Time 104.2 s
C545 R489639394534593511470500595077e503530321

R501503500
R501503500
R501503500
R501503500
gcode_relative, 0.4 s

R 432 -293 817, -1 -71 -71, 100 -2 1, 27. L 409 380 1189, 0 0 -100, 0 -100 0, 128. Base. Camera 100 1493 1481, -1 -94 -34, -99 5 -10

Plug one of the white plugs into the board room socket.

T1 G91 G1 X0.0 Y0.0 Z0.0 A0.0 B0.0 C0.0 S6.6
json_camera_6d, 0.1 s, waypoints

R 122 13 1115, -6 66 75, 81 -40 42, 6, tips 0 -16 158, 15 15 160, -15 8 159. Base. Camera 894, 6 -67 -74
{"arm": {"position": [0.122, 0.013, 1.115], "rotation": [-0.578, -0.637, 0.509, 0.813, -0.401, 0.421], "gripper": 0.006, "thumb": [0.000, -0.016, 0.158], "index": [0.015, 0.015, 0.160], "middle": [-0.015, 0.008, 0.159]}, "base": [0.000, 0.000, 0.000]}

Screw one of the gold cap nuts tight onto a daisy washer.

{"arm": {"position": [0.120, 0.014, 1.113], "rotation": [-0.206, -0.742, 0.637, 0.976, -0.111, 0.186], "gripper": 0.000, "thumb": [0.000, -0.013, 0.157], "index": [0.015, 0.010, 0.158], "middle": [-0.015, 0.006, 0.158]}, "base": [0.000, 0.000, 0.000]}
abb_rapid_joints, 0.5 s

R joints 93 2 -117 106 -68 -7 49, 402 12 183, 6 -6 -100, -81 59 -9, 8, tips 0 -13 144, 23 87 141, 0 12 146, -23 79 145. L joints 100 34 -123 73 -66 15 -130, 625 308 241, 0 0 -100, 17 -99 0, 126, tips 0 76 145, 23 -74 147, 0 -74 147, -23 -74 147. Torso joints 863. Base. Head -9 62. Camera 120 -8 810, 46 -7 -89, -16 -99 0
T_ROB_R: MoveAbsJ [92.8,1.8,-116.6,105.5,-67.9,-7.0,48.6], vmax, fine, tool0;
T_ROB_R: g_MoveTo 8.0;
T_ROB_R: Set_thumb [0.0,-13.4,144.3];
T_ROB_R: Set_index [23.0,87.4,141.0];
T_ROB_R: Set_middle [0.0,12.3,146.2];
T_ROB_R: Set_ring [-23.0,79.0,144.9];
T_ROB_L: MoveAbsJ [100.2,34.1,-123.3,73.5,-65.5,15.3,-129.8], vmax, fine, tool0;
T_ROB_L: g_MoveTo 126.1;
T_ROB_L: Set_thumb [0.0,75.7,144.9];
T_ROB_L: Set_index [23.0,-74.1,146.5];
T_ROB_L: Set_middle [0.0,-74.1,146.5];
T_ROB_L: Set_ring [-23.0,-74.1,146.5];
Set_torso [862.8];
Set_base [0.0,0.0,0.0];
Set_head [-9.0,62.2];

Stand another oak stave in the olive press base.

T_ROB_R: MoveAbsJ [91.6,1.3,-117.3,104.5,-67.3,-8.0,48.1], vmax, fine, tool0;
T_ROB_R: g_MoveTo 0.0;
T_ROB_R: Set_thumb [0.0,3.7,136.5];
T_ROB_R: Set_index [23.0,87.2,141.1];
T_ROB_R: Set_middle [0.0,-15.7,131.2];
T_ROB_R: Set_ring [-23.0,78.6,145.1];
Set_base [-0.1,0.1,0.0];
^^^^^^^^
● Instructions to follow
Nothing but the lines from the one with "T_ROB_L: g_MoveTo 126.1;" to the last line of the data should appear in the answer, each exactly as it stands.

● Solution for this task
T_ROB_L: g_MoveTo 126.1;
T_ROB_L: Set_thumb [0.0,75.7,144.9];
T_ROB_L: Set_index [23.0,-74.1,146.5];
T_ROB_L: Set_middle [0.0,-74.1,146.5];
T_ROB_L: Set_ring [-23.0,-74.1,146.5];
Set_torso [862.8];
Set_base [0.0,0.0,0.0];
Set_head [-9.0,62.2];

Stand another oak stave in the olive press base.

T_ROB_R: MoveAbsJ [91.6,1.3,-117.3,104.5,-67.3,-8.0,48.1], vmax, fine, tool0;
T_ROB_R: g_MoveTo 0.0;
T_ROB_R: Set_thumb [0.0,3.7,136.5];
T_ROB_R: Set_index [23.0,87.2,141.1];
T_ROB_R: Set_middle [0.0,-15.7,131.2];
T_ROB_R: Set_ring [-23.0,78.6,145.1];
Set_base [-0.1,0.1,0.0];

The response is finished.